On n’attachait guère d’importance à eux. Ils étaient le déchet de la science médicale, ils représentaient aux yeux de tous un pourcentage, le chiffre de la mort triomphante sur les soins guérisseurs.

Or, par un phénomène curieux, c’était en réalité près de ce pavillon de la mort, où s’entassaient les cadavres, couchés les uns à côté des autres, immobiles et encombrants, qu’il faisait le meilleur pour se promener.

Les malades convalescents n’allaient jamais traîner là. On parquait leurs pas hésitants dans des cours spéciales ; seuls les infirmiers et les infirmières pouvaient gagner l’enclos, aller fumer une cigarette ou bavarder un peu, à l’abri des murs tiédis par le soleil, dans le voisinage des moineaux qui, aimant ce coin tranquille, piaillaient, faisaient vacarme et nichaient le long des gouttières sans s’inquiéter du mouvement lent et grave des infirmiers fossoyeurs.

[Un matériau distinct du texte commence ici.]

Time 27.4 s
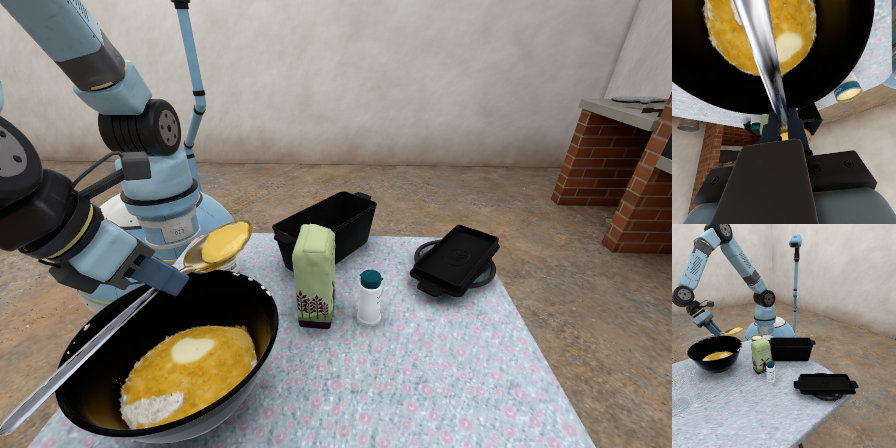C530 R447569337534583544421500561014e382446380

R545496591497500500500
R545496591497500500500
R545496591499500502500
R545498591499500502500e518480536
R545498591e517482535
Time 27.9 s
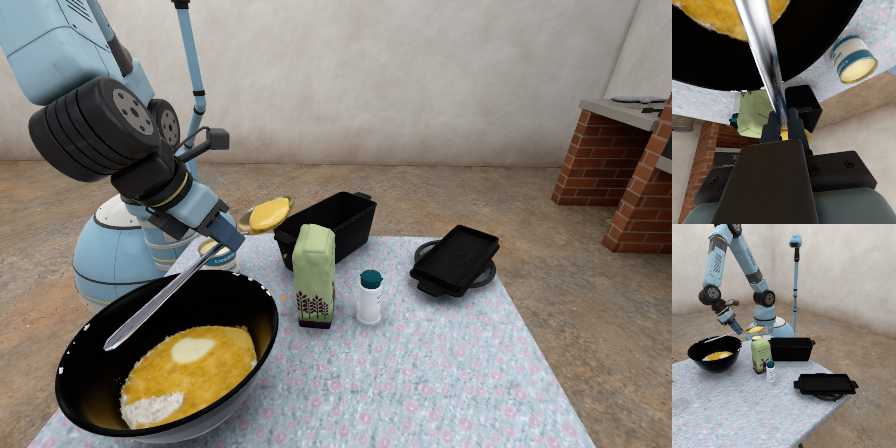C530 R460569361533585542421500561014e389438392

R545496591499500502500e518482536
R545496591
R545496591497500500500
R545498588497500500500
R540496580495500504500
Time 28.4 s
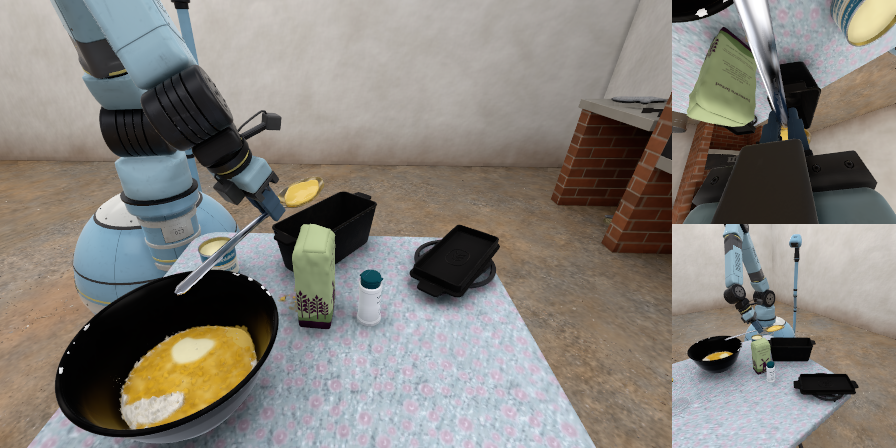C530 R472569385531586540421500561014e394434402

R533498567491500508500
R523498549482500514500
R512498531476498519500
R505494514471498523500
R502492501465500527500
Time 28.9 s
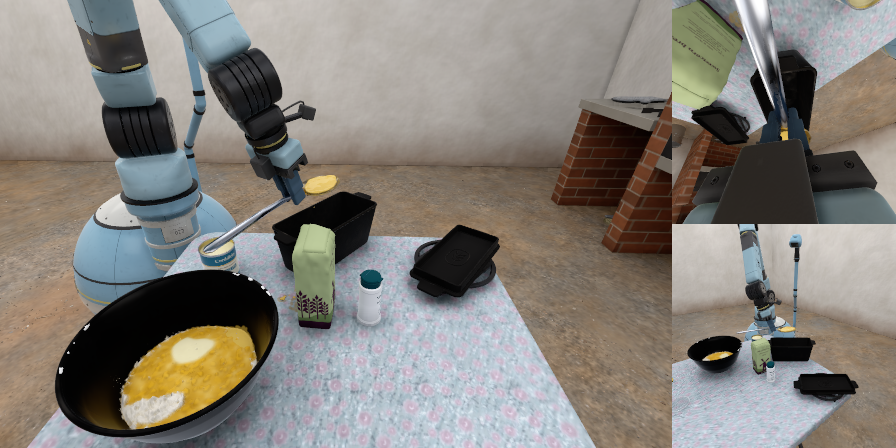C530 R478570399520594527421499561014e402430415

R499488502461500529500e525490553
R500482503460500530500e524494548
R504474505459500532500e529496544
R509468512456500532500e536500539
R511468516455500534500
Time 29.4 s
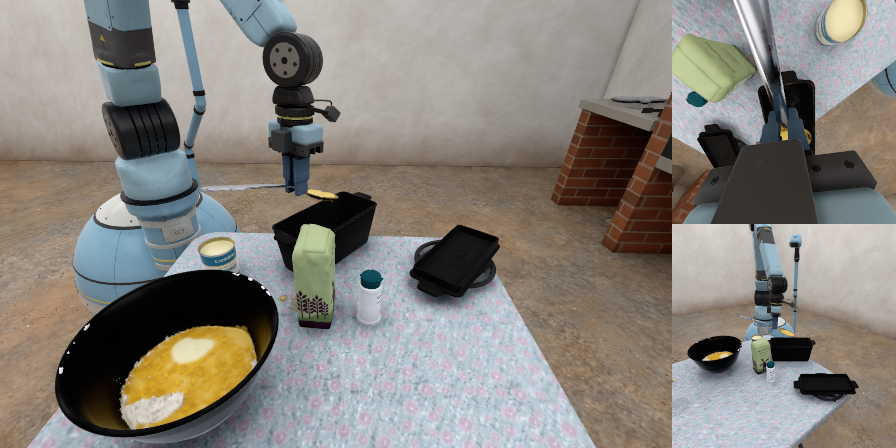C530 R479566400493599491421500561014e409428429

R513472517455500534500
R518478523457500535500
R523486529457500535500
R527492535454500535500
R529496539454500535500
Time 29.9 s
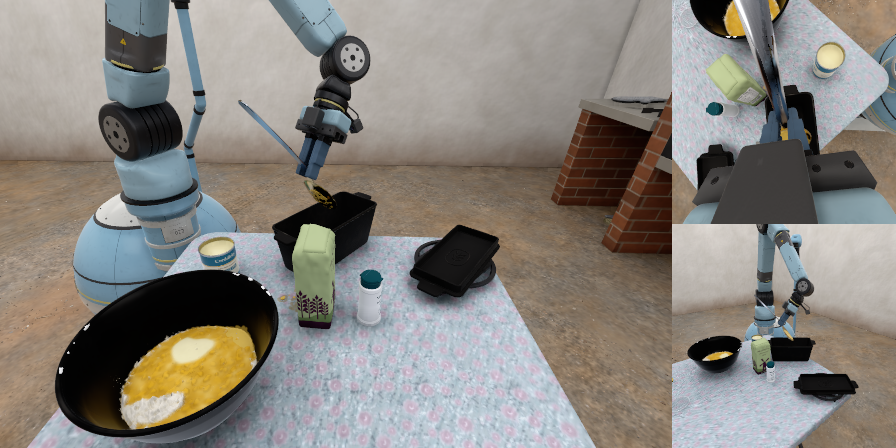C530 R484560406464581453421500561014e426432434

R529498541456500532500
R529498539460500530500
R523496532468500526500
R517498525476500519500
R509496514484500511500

De l’autre côté du mur, la souffrance reprenait ses droits. On comprenait, à pénétrer dans l’enclos, ce qu’a d’auguste et de consolant la mort, qui incarne, en somme, la suprême guérison de la vie mauvaise où chacun souffre et se débat.

Dans l’enclos, ce matin-là, une infirmière, vêtue de blanc, le bonnet pimpant épinglé sur sa chevelure brune, arrivait en fredonnant. Elle venait des salles de chirurgie. Elle n’était point de service à la salle d’opération ; un médecin l’avait envoyée à l’économat chercher quelque objet de pansement nécessaire, elle allongeait le chemin en passant par la morgue, histoire de rire un peu, si d’aventure quelque camarade était là, flânant pareillement.